A l’occasion de cet hommage, le Festival del film Locarno projettera en première internationale sur la Piazza Grande Motorway (Che sau, 2012) de Soi Cheang, dernière production en date de Johnnie To (sortie à Hong Kong le 21 juin.)

Né le 22 avril 1955 à Hong Kong, Johnnie To a depuis 1980 produit une soixantaine de films et en a réalisé une cinquantaine. Il travaille d’abord pour la télévision avant de mettre en scène plusieurs titres populaires du cinéma de Hong Kong dans les années 80. C’est en 1993 qu’il rencontre son premier grand succès international avec The Heroic Trio, film d’action interprété par Anita Hui, Michelle Yeoh et Maggie Cheung.
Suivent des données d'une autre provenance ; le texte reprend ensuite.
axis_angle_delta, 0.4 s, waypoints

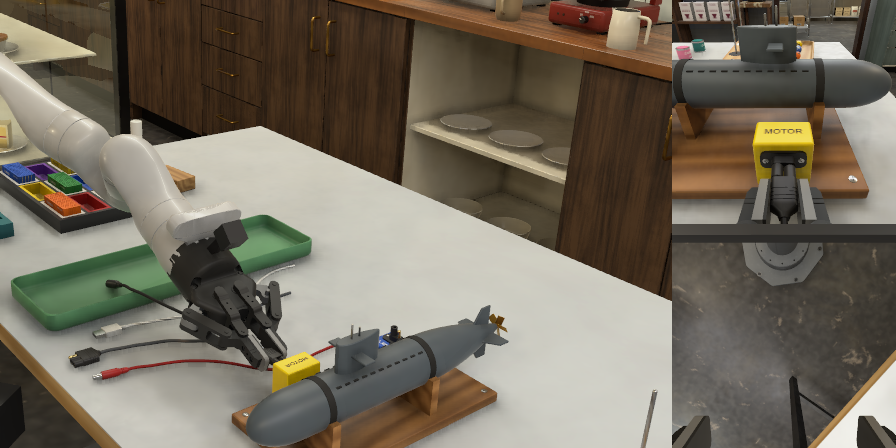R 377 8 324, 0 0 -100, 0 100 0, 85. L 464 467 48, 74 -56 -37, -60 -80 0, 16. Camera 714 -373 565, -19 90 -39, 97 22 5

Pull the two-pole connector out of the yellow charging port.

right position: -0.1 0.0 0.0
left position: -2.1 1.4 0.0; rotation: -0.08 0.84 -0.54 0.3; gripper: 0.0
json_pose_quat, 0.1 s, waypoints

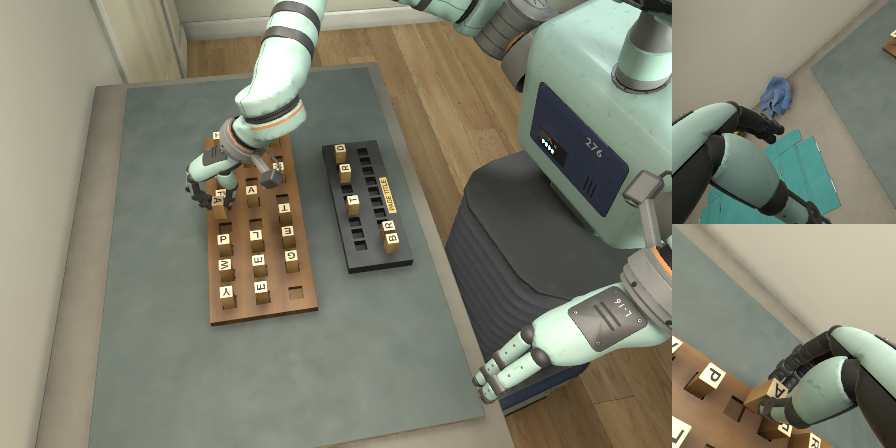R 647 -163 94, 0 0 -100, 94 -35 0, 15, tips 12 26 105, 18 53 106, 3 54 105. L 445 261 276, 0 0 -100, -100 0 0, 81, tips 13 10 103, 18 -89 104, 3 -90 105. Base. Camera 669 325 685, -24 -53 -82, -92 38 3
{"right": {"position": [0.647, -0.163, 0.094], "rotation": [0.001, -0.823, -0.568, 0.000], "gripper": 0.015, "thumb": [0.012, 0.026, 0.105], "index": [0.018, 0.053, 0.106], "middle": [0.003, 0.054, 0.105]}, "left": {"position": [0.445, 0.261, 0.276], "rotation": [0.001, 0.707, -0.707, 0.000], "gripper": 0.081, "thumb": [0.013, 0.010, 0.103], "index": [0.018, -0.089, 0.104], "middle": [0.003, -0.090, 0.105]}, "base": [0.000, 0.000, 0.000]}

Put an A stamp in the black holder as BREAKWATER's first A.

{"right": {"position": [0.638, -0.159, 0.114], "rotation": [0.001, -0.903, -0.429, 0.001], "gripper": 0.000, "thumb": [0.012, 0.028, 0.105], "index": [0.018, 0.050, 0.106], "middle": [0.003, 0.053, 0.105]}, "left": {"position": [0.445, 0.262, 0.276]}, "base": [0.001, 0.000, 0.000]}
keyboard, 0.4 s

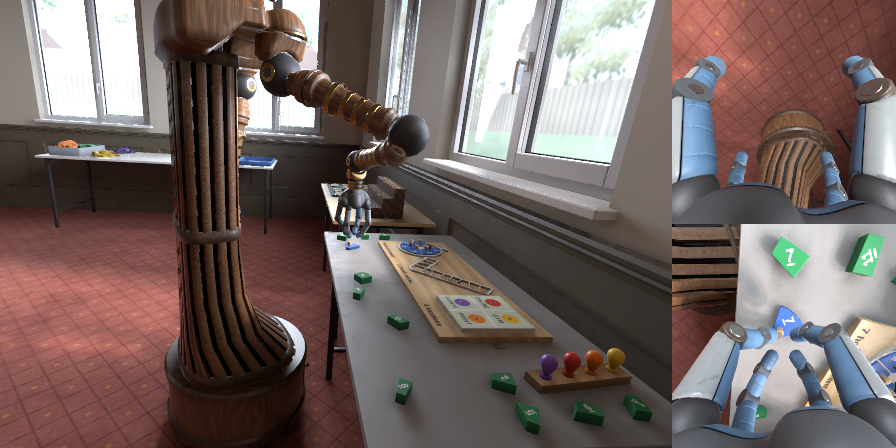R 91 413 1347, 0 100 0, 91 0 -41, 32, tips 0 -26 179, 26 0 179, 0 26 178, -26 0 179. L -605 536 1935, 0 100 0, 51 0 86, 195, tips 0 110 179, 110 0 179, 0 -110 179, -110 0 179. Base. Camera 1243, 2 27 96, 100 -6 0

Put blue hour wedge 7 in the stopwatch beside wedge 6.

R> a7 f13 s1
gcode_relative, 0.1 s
En 1996 Johnnie To fonde sa propre société de production Milkyway Image avec son associé le réalisateur et producteur Wai Ka-fai. Cette nouvelle indépendance va permettre à Johnnie To d’alterner les projets personnels et artistiques (ses polars stylisés qui vont lui assurer une notoriété mondiale) et des films beaucoup plus commerciaux destinés au marché de Hong Kong (comédies sentimentales ou films policiers interprétés par les plus grandes vedettes locales) qu’il réalise à un rythme très soutenu ou qu’il se contente de produire. Milkyway Image va rapidement devenir une petite usine à films qui donne un nouveau souffle au polar de Hong Kong qui connut un âge d’or dans les années 80 avec les titres emblématiques de John Woo ou Ringo Lam.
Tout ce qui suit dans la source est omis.